I set up the birth tub the night before Mia was born. It wasn’t out of expectation. The next day was her due date and I figured, out of any day, that’d be the least likely she’d arrive. But she did. First thing in the morning. It had nothing to do with a mother’s intuition. I wasn’t a mother yet.
I suppose there might be some similarities to an article I wrote going viral, but maybe not. Writing is something you nurture and care for and witness its growth over time. Maybe, just possibly, it could be your own, inner child. Or maybe I’m looking too much into it.
All I know is, the day before my article on Vox came out, I met with a friend who’s a web designer for Mamalode. We talked about switching my blog to a different platform, SEO, and, finally, starting a professional page on Facebook.
I’d anticipated the pieces coming out on Vox and Scary Mommy for a couple of days. I’d flipped my blog all around, changing pages and pictures, and changing the title. I shut down my Facebook page, making all posts only visible to friends, and made myself a “Stephanie Land, Writer” page. It felt pretentious and weird, but freelancing is my business and that means promoting my brand to get clients, even if that brand is me. Either way, I had to proclaim myself publically as a writer and own it, even though it felt cheesy.
My boss called me Thursday morning right after I’d gotten up. Coraline had been up late and slept in. I was still groggy, had barely gotten out to let the dog pee, and definitely hadn’t had any coffee.
“Have you checked online yet? Your piece came out on Vox, I bet you’re excited about that!” she said.
I hadn’t even woken up my computer yet. The old laptop takes several minutes to get moving in the morning. I let it do its thing, finished my conversation, and went about attempting to boil water for coffee. My bank account was overdrawn for the first time in years. My truck wasn’t running right and needed to get checked out. And I had to mail documents for a hearing next week.
I squinted at my email account, and had a bunch of messages about people following my blog. I frowned, not really knowing what that meant, and checked my blog stats. It’d had almost 4,000 hits in the last hour.

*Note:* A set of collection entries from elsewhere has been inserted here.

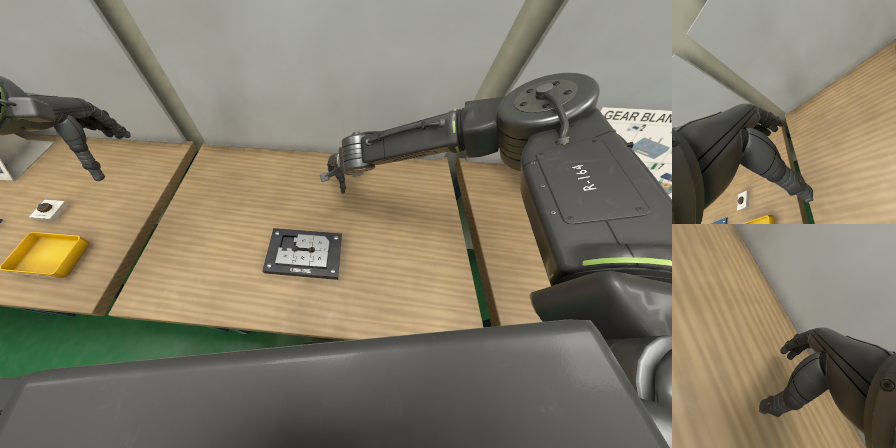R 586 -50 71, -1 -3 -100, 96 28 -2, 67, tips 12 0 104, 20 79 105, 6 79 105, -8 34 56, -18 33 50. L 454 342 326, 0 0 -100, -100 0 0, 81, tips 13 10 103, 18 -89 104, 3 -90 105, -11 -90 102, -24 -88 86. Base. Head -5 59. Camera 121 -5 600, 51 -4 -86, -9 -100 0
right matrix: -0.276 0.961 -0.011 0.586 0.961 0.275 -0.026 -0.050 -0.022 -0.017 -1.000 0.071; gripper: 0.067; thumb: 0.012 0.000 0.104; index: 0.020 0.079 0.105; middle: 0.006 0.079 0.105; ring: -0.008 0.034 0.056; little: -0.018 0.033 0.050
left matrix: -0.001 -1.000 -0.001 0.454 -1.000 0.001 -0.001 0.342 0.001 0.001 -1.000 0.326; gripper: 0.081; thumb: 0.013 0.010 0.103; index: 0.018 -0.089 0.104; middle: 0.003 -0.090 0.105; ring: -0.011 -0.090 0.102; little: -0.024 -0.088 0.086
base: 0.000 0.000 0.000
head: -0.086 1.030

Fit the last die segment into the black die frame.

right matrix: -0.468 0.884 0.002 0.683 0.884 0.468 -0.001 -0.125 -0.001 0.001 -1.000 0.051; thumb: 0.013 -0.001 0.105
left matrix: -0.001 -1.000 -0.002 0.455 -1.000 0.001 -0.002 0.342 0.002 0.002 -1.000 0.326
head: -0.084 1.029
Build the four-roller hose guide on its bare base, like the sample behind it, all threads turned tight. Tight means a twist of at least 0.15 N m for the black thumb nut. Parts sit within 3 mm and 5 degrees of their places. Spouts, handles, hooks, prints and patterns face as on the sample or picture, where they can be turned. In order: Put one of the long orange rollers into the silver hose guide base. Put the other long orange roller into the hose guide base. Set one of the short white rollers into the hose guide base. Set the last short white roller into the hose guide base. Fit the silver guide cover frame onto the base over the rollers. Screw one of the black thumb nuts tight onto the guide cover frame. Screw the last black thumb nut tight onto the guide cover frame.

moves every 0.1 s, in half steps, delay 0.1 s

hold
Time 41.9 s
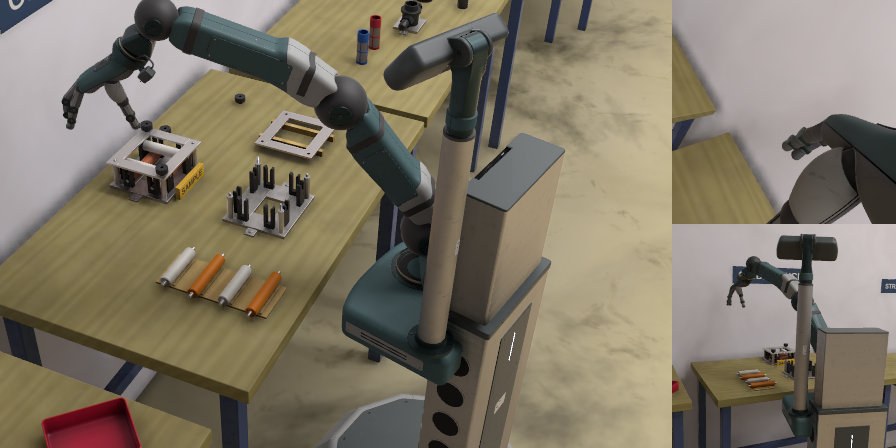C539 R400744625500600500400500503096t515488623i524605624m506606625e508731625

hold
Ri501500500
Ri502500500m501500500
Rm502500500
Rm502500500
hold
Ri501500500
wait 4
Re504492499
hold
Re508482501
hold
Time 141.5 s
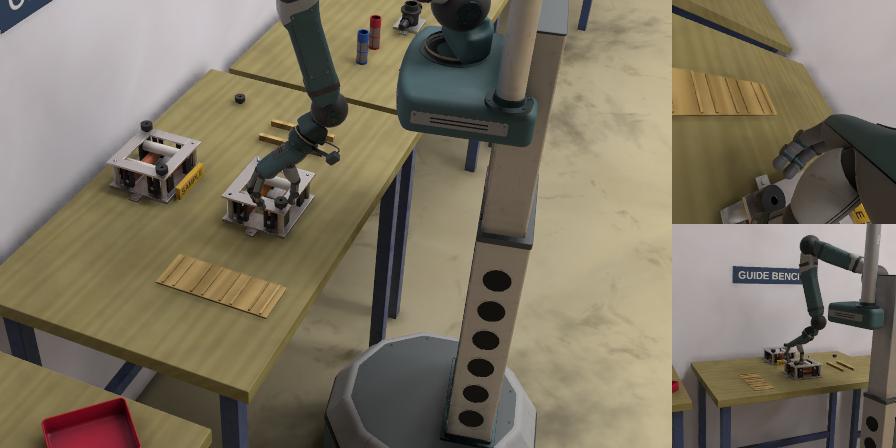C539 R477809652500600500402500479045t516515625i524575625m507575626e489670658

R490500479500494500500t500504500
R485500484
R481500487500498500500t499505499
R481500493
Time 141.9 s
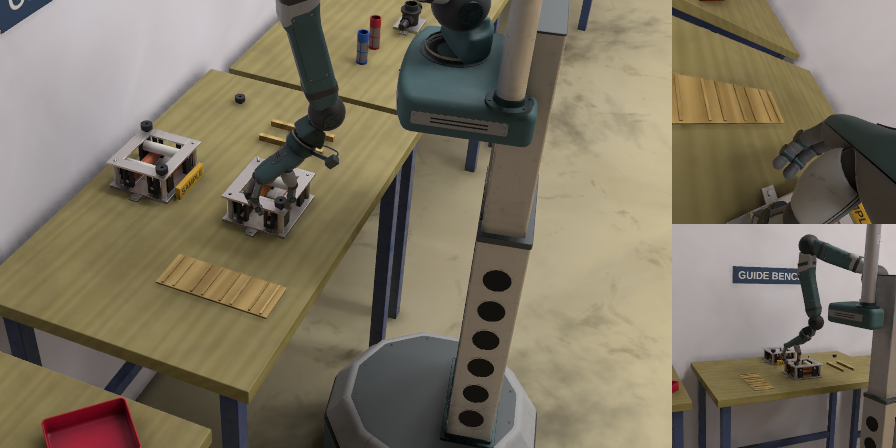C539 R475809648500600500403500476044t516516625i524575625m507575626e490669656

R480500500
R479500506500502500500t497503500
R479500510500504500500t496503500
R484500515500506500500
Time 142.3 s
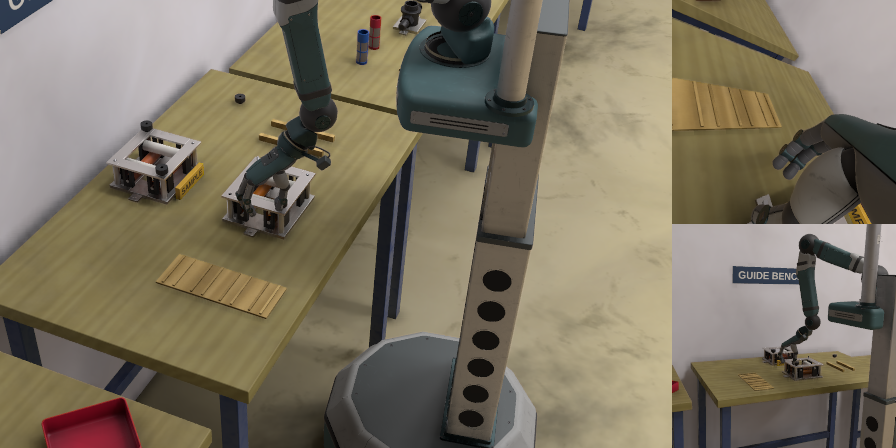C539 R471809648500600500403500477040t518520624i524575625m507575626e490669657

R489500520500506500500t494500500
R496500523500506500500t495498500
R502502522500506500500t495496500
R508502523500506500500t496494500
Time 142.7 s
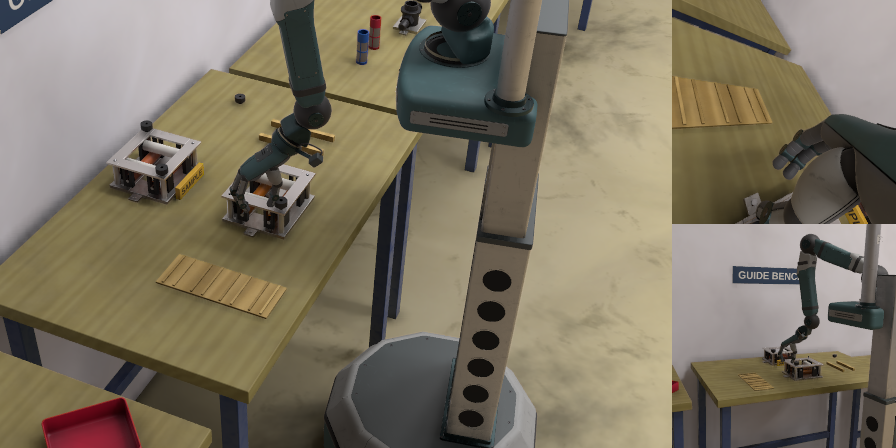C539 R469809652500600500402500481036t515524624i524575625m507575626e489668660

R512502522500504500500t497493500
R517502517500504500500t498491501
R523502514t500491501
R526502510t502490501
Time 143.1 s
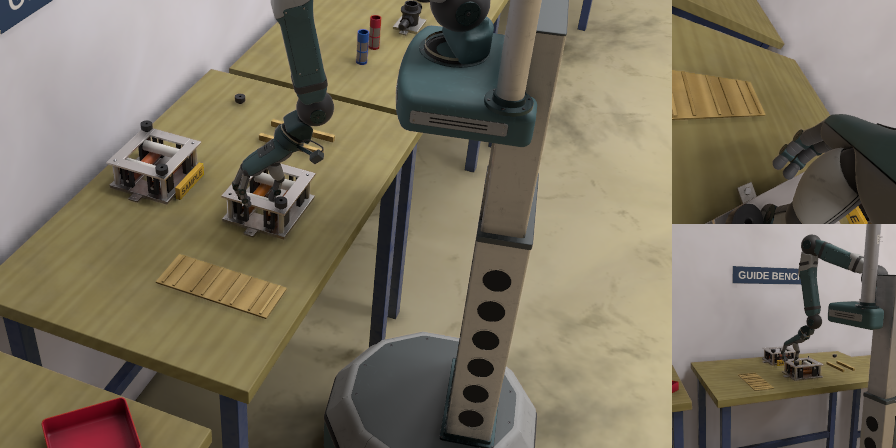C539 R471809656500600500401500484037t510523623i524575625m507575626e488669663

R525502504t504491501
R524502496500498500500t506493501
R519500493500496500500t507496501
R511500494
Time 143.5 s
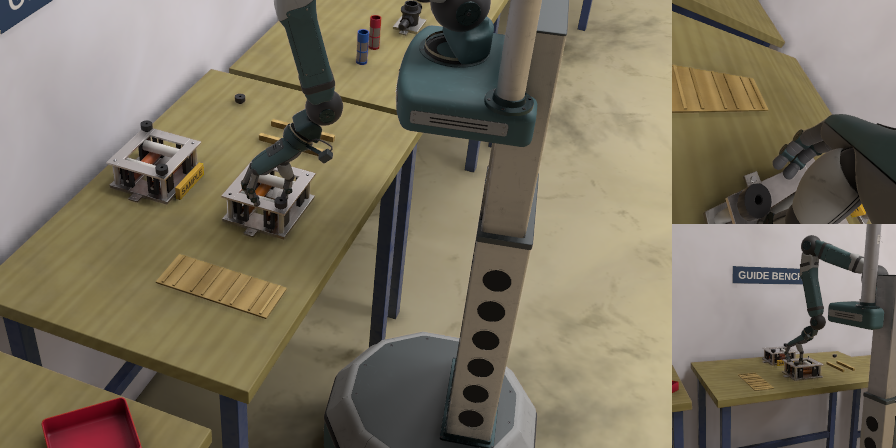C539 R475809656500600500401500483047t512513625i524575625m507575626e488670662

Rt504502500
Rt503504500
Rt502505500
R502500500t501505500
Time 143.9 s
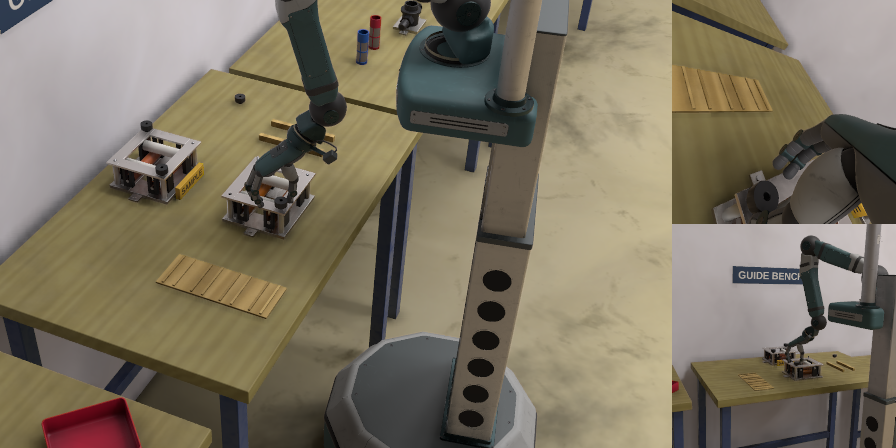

Comments were coming in so fast I couldn’t keep up and finally shut them down. Most of them were positive, but quite a few were negative.
I’d known the Vox piece would cause a stir, and knew it’d piss a lot of people off, possibly defaming my character a bit, but the story and writing were excellent. I trusted most people would see through it, and see the real story that needed to be told: that the big house on the hill doesn’t mean a perfect, happy, life, and my disenchantment from discovering that as a maid.
The comments kept coming in, and people were searching me on Google to get to my blog. They were sending me awful messages, but most were extremely supportive and even inspiring. I kept thinking, “I’m so grateful I started that public page last night.” Most of my Facebook page had been public lately in an effort to promote myself. I couldn’t imagine having thousands of people flipping through years of posts and pictures. I hadn’t expected the popularity at all, but maybe it was a mother’s intuition to protect her kids, I don’t know.
By noon, blog traffic had reached 10,000 hits, which was close to how many hits it’d ever received since I started it in 2009. People from larger news outlets had contacted me for permission to run the story, or if I could send them more of it. Then I got a message from an agent interested in the book I’ve been working on.
I still hadn’t brushed my teeth. I’d boiled water for coffee three times. And why wasn’t the mechanic calling me back?
I finally got a hold of Mia to tell her the news. She’s still visiting her dad until Sunday.
“So I’m extra extra famous now?” she said.
“Yup, sweetie, the book I’m writing about you will probably get published now,” I said.
I could hear her smile through the phone. She told me about her new doll, and all the accessories that came with it. I was so happy to hear her little voice.
You start out on journeys to be a writer, hidden in rooms, scribbling in notebooks, hiding them from others. They’re your private thoughts. They’re things you wouldn’t tell a best friend. Then you get published, and it’s the deepest, most confusing exposure. Part of you is thrilled to get noticed while the other part is terrified that someone has discovered how you really feel. Then you remind yourself to sit back, and enjoy it.
Because this is what over 20 years of hard work paying off looks like. This is what your kids will learn. That if you keep at it, keep working at the dream, you’ll get there. They can choose to do anything, and they’ll know it’ll be possible because they watched you do the same.